Pack your journal and leave the rest behind
At this moment, as I scramble to finish this piece by a generously extended deadline, a coffee-colored journal lies on a desk shared with a cup of lukewarm tea and and a bunch of free Russian newspapers. It hasn’t moved in a few weeks, which seems to insult its intended purpose. Amid the whirl of snow, sore feet and a bad case of hyperactivity, finding the time to write is sometimes impossible. But that’s not the worst thing in the world. Even when my journal is soaking up dry ink, I can still read what’s inside — and that’s the essential part.
I’m here to preach an eternal truth: The journal is as necessary to traveling as a pair of warm socks is to ice-fishing in Siberia. Google is full of answers to “what do I pack,” but it’s rare to see travel journals high on the list, if at all. They seem to be more of an afterthought than a source of interminable wisdom and remembrance, which is how travel journals should be viewed.
When I open my travel journal, events long forgotten and memories long tarnished by age reawaken, allowing me to revisit the past on terms I can control. I can view a photograph of a place and feel longing to go back, for example, but only by reading my own words from a distant time can I understand why I was traveling in the first place.
Even with effort, I cannot remember many of the finest details from my weeks spent traveling. At best, the memories are fuzzy. And while stories from San Francisco, Europe and Southeast Asia are certainly worth conveying to erstwhile listeners, it’s a chore to remember them all — until I crack open my travel journal.

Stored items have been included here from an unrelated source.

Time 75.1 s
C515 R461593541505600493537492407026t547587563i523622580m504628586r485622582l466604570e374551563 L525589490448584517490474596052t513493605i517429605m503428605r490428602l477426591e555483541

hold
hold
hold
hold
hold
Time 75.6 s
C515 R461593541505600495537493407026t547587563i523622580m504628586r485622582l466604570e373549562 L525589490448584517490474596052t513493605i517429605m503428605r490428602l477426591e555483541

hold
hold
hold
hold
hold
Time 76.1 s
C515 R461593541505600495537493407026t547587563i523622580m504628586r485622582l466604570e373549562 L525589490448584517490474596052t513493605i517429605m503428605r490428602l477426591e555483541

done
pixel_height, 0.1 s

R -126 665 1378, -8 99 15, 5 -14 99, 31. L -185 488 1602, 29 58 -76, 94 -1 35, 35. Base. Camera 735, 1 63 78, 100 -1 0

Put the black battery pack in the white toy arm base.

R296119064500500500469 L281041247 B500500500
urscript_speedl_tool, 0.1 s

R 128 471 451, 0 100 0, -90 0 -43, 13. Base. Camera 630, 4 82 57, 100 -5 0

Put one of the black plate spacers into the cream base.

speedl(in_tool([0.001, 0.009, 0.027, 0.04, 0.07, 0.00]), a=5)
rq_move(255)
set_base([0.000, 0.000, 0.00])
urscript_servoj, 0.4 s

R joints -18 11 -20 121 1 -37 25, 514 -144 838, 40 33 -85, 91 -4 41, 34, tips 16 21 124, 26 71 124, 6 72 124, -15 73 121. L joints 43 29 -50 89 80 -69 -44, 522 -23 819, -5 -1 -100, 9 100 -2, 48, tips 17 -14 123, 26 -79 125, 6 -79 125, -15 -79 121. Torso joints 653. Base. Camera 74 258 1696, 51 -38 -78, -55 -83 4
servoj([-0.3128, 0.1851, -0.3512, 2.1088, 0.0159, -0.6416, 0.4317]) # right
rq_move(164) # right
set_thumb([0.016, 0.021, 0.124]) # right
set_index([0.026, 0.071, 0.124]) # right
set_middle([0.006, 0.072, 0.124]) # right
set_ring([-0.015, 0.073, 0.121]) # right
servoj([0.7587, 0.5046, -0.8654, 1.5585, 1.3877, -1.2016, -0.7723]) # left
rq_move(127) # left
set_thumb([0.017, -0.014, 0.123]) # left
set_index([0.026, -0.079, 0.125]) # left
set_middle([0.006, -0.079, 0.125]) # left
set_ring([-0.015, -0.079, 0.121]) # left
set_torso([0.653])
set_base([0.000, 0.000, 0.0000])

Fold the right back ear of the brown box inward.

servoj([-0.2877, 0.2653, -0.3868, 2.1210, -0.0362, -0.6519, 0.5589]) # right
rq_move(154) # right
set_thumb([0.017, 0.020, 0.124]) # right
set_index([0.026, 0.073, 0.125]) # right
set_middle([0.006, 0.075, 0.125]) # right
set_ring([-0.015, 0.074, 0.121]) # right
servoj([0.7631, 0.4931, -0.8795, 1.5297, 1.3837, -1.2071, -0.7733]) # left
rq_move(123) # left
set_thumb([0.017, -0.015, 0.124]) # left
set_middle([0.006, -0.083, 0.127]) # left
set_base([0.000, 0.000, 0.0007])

Journaling solidifies the details of travel experiences that may be impossible to remember beyond the flashiest bits that provide good storytelling material. A good story exists in the most adventurous or outlandish memories, but sometimes the little moments at a cafe or local park are just as good. And preserving those memories is what travel journals are for.
There exists a magic to the art of writing, although I’m admittedly biased. It can offer a useful window into a world that doesn’t exist anymore. Socrates famously questioned the utility of writing, claiming it would lead to forgetfulness at the expense of memory. But it’s safe to say writing things down — in a journal, as just one example — can only preserve memory, providing we write the good stuff down in the first place.
Besides, keeping a journal handy is one of the best ways to decompress from your travels after a long day or week on the road. While the memories are fresh, writing down your experiences will help strengthen them, perhaps fueling later stories. Did that delivery guy give you the wrong pizza? Was the Eiffel Tower really worth it? Write it down! You’ll appreciate what the younger you was thinking and perhaps chuckle at stories from nights spent at bars or bartering taxi fares.
There is, indeed, something to be said for photographs. The worst cameraman with an outdated iPhone can preserve memories without doing more than pointing and clicking. The best photographers, ones who wield their lens with measured expertise, can evoke wonder, bewilderment or a dozen other combinations of feelings that transport us to another place. Photos are marvelous, evocative, mesmerizing, powerful. But even they lack the power of a well-placed word in the annals of traveling.
Photos are external. They can be misinterpreted. They show a place from the view of a camera lens. Travel journals add a viewpoint from inside the writer’s mind. I would argue we need both to complete a picture of a journey. But if I had to choose, writing would steal the show.
Keep your friends close but your journal closer.